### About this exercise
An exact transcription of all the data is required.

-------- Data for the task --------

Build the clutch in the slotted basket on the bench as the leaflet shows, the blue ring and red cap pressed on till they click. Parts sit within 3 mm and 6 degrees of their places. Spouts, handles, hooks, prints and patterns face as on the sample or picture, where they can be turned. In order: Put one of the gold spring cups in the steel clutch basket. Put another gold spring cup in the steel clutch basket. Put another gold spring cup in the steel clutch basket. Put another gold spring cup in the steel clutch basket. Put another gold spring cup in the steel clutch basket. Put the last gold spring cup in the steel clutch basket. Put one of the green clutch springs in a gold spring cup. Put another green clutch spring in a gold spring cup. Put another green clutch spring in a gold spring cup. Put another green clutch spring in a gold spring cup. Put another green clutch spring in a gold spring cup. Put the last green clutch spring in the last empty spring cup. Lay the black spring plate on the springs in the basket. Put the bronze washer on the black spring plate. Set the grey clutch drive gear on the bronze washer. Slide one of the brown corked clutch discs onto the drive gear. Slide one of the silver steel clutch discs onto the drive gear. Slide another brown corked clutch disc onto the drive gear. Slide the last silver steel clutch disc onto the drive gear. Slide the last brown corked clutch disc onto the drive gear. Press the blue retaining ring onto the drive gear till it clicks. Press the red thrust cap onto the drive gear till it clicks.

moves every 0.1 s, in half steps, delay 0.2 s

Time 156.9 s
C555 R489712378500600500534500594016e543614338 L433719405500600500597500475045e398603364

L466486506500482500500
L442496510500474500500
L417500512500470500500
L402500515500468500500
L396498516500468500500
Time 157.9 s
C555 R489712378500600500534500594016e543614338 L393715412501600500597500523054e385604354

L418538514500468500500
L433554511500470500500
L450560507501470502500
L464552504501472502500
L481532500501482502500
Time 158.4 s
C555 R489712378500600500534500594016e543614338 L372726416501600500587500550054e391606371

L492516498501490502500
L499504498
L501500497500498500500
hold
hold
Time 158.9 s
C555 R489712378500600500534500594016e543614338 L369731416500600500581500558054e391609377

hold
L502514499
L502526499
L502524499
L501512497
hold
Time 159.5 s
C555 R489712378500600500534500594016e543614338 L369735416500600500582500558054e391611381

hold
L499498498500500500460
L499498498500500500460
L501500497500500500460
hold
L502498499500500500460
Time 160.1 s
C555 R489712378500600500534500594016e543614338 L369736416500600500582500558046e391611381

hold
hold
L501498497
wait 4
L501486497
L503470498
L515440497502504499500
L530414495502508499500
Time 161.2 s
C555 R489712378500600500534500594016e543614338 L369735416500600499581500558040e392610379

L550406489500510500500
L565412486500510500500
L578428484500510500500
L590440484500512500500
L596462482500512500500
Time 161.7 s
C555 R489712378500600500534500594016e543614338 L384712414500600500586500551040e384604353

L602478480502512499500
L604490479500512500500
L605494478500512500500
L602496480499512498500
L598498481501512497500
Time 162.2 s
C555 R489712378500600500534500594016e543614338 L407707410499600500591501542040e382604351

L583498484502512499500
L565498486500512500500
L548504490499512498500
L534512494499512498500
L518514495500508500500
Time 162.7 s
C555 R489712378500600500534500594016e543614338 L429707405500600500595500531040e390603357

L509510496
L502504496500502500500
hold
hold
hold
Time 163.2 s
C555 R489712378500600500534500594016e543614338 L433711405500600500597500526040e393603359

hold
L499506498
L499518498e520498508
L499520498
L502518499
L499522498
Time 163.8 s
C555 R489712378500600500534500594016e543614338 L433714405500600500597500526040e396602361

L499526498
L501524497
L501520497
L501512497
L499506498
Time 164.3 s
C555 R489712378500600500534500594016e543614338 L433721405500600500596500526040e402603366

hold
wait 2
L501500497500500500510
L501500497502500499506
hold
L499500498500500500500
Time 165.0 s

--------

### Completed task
Build the clutch in the slotted basket on the bench as the leaflet shows, the blue ring and red cap pressed on till they click. Parts sit within 3 mm and 6 degrees of their places. Spouts, handles, hooks, prints and patterns face as on the sample or picture, where they can be turned. In order: Put one of the gold spring cups in the steel clutch basket. Put another gold spring cup in the steel clutch basket. Put another gold spring cup in the steel clutch basket. Put another gold spring cup in the steel clutch basket. Put another gold spring cup in the steel clutch basket. Put the last gold spring cup in the steel clutch basket. Put one of the green clutch springs in a gold spring cup. Put another green clutch spring in a gold spring cup. Put another green clutch spring in a gold spring cup. Put another green clutch spring in a gold spring cup. Put another green clutch spring in a gold spring cup. Put the last green clutch spring in the last empty spring cup. Lay the black spring plate on the springs in the basket. Put the bronze washer on the black spring plate. Set the grey clutch drive gear on the bronze washer. Slide one of the brown corked clutch discs onto the drive gear. Slide one of the silver steel clutch discs onto the drive gear. Slide another brown corked clutch disc onto the drive gear. Slide the last silver steel clutch disc onto the drive gear. Slide the last brown corked clutch disc onto the drive gear. Press the blue retaining ring onto the drive gear till it clicks. Press the red thrust cap onto the drive gear till it clicks.

moves every 0.1 s, in half steps, delay 0.2 s

Time 156.9 s
C555 R489712378500600500534500594016e543614338 L433719405500600500597500475045e398603364

L466486506500482500500
L442496510500474500500
L417500512500470500500
L402500515500468500500
L396498516500468500500
Time 157.9 s
C555 R489712378500600500534500594016e543614338 L393715412501600500597500523054e385604354

L418538514500468500500
L433554511500470500500
L450560507501470502500
L464552504501472502500
L481532500501482502500
Time 158.4 s
C555 R489712378500600500534500594016e543614338 L372726416501600500587500550054e391606371

L492516498501490502500
L499504498
L501500497500498500500
hold
hold
Time 158.9 s
C555 R489712378500600500534500594016e543614338 L369731416500600500581500558054e391609377

hold
L502514499
L502526499
L502524499
L501512497
hold
Time 159.5 s
C555 R489712378500600500534500594016e543614338 L369735416500600500582500558054e391611381

hold
L499498498500500500460
L499498498500500500460
L501500497500500500460
hold
L502498499500500500460
Time 160.1 s
C555 R489712378500600500534500594016e543614338 L369736416500600500582500558046e391611381

hold
hold
L501498497
wait 4
L501486497
L503470498
L515440497502504499500
L530414495502508499500
Time 161.2 s
C555 R489712378500600500534500594016e543614338 L369735416500600499581500558040e392610379

L550406489500510500500
L565412486500510500500
L578428484500510500500
L590440484500512500500
L596462482500512500500
Time 161.7 s
C555 R489712378500600500534500594016e543614338 L384712414500600500586500551040e384604353

L602478480502512499500
L604490479500512500500
L605494478500512500500
L602496480499512498500
L598498481501512497500
Time 162.2 s
C555 R489712378500600500534500594016e543614338 L407707410499600500591501542040e382604351

L583498484502512499500
L565498486500512500500
L548504490499512498500
L534512494499512498500
L518514495500508500500
Time 162.7 s
C555 R489712378500600500534500594016e543614338 L429707405500600500595500531040e390603357

L509510496
L502504496500502500500
hold
hold
hold
Time 163.2 s
C555 R489712378500600500534500594016e543614338 L433711405500600500597500526040e393603359

hold
L499506498
L499518498e520498508
L499520498
L502518499
L499522498
Time 163.8 s
C555 R489712378500600500534500594016e543614338 L433714405500600500597500526040e396602361

L499526498
L501524497
L501520497
L501512497
L499506498
Time 164.3 s
C555 R489712378500600500534500594016e543614338 L433721405500600500596500526040e402603366

hold
wait 2
L501500497500500500510
L501500497502500499506
hold
L499500498500500500500
Time 165.0 s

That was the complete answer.